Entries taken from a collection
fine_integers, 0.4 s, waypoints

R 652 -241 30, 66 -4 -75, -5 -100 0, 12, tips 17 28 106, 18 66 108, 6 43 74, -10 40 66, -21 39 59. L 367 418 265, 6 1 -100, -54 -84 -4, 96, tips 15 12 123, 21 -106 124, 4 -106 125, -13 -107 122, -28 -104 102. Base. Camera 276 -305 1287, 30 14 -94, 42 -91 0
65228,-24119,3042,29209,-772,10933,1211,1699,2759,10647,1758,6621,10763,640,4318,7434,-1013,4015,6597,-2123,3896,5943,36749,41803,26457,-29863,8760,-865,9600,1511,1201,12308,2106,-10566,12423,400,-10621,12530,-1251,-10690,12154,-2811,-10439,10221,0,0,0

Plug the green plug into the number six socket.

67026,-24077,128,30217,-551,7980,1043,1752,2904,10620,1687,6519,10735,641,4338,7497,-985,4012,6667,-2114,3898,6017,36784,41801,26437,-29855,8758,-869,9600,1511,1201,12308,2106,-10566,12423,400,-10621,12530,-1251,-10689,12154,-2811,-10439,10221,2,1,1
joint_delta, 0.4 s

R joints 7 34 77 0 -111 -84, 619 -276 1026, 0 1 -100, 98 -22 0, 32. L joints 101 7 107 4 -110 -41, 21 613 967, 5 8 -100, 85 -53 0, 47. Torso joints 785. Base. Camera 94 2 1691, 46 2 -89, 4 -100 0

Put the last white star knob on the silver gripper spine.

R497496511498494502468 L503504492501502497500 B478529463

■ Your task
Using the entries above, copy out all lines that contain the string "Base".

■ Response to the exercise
R 652 -241 30, 66 -4 -75, -5 -100 0, 12, tips 17 28 106, 18 66 108, 6 43 74, -10 40 66, -21 39 59. L 367 418 265, 6 1 -100, -54 -84 -4, 96, tips 15 12 123, 21 -106 124, 4 -106 125, -13 -107 122, -28 -104 102. Base. Camera 276 -305 1287, 30 14 -94, 42 -91 0
R joints 7 34 77 0 -111 -84, 619 -276 1026, 0 1 -100, 98 -22 0, 32. L joints 101 7 107 4 -110 -41, 21 613 967, 5 8 -100, 85 -53 0, 47. Torso joints 785. Base. Camera 94 2 1691, 46 2 -89, 4 -100 0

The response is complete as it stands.